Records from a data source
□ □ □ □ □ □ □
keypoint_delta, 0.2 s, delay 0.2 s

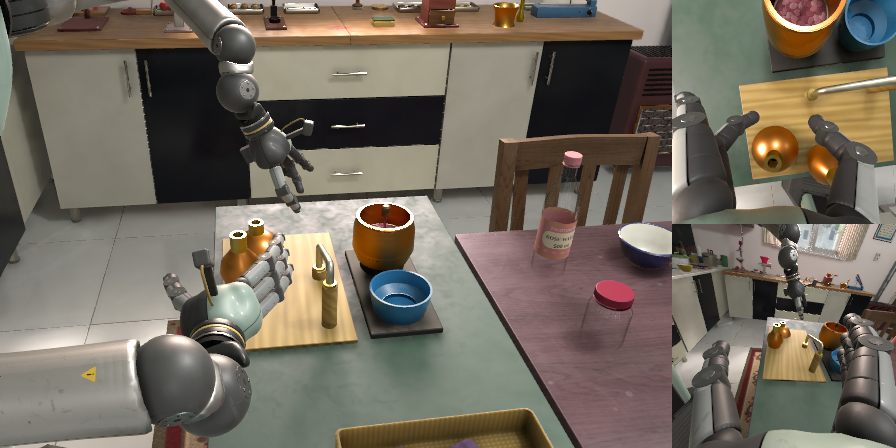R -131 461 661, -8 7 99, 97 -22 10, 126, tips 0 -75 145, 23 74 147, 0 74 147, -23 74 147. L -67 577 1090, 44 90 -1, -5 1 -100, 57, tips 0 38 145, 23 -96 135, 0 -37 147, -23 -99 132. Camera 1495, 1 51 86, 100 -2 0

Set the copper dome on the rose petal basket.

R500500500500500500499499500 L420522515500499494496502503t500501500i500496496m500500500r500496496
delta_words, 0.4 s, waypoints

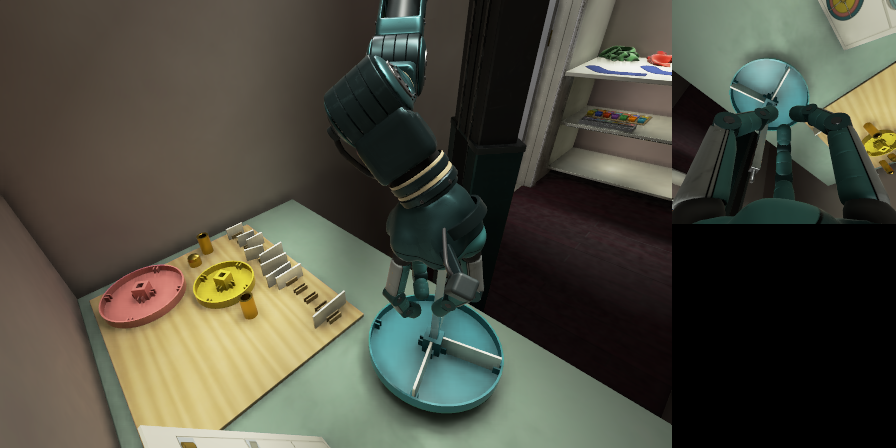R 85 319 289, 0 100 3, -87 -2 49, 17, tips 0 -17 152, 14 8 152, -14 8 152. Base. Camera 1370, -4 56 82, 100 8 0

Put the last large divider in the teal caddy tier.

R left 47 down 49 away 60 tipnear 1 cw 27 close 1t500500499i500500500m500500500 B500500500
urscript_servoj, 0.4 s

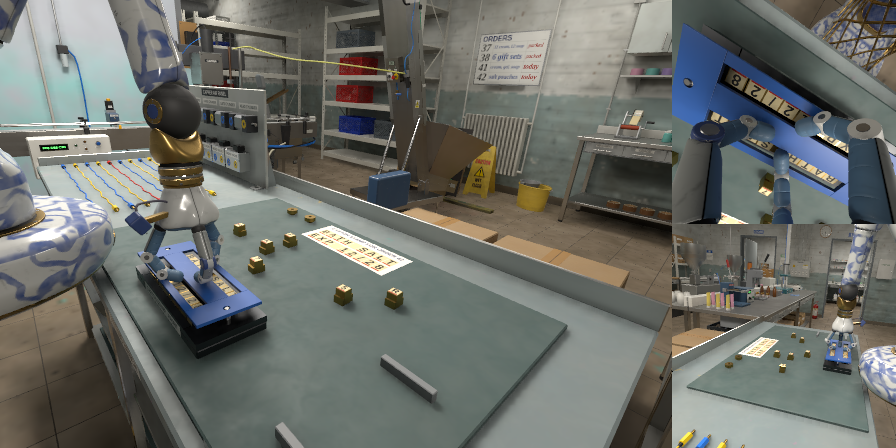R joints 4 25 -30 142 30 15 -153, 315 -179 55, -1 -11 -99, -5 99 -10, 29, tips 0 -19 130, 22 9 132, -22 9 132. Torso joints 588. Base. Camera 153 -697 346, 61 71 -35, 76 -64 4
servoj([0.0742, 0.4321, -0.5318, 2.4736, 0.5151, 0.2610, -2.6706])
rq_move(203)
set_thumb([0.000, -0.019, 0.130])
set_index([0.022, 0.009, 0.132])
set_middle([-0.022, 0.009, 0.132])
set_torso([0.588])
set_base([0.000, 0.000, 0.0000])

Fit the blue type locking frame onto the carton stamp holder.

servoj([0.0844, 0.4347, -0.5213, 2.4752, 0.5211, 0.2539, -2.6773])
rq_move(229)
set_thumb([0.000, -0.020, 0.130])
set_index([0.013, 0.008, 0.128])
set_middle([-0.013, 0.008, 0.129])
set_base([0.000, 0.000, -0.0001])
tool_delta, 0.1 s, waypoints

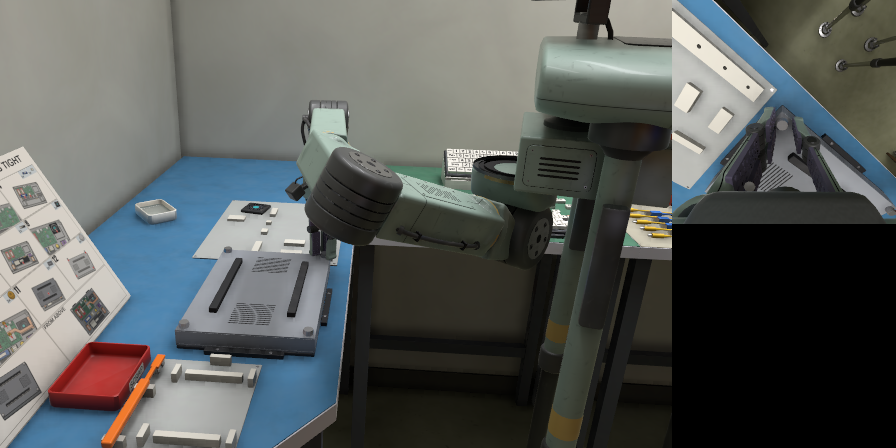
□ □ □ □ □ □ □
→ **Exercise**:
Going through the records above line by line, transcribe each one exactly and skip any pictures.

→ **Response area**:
keypoint_delta, 0.2 s, delay 0.2 s

R -131 461 661, -8 7 99, 97 -22 10, 126, tips 0 -75 145, 23 74 147, 0 74 147, -23 74 147. L -67 577 1090, 44 90 -1, -5 1 -100, 57, tips 0 38 145, 23 -96 135, 0 -37 147, -23 -99 132. Camera 1495, 1 51 86, 100 -2 0

Set the copper dome on the rose petal basket.

R500500500500500500499499500 L420522515500499494496502503t500501500i500496496m500500500r500496496
delta_words, 0.4 s, waypoints

R 85 319 289, 0 100 3, -87 -2 49, 17, tips 0 -17 152, 14 8 152, -14 8 152. Base. Camera 1370, -4 56 82, 100 8 0

Put the last large divider in the teal caddy tier.

R left 47 down 49 away 60 tipnear 1 cw 27 close 1t500500499i500500500m500500500 B500500500
urscript_servoj, 0.4 s

R joints 4 25 -30 142 30 15 -153, 315 -179 55, -1 -11 -99, -5 99 -10, 29, tips 0 -19 130, 22 9 132, -22 9 132. Torso joints 588. Base. Camera 153 -697 346, 61 71 -35, 76 -64 4
servoj([0.0742, 0.4321, -0.5318, 2.4736, 0.5151, 0.2610, -2.6706])
rq_move(203)
set_thumb([0.000, -0.019, 0.130])
set_index([0.022, 0.009, 0.132])
set_middle([-0.022, 0.009, 0.132])
set_torso([0.588])
set_base([0.000, 0.000, 0.0000])

Fit the blue type locking frame onto the carton stamp holder.

servoj([0.0844, 0.4347, -0.5213, 2.4752, 0.5211, 0.2539, -2.6773])
rq_move(229)
set_thumb([0.000, -0.020, 0.130])
set_index([0.013, 0.008, 0.128])
set_middle([-0.013, 0.008, 0.129])
set_base([0.000, 0.000, -0.0001])
tool_delta, 0.1 s, waypoints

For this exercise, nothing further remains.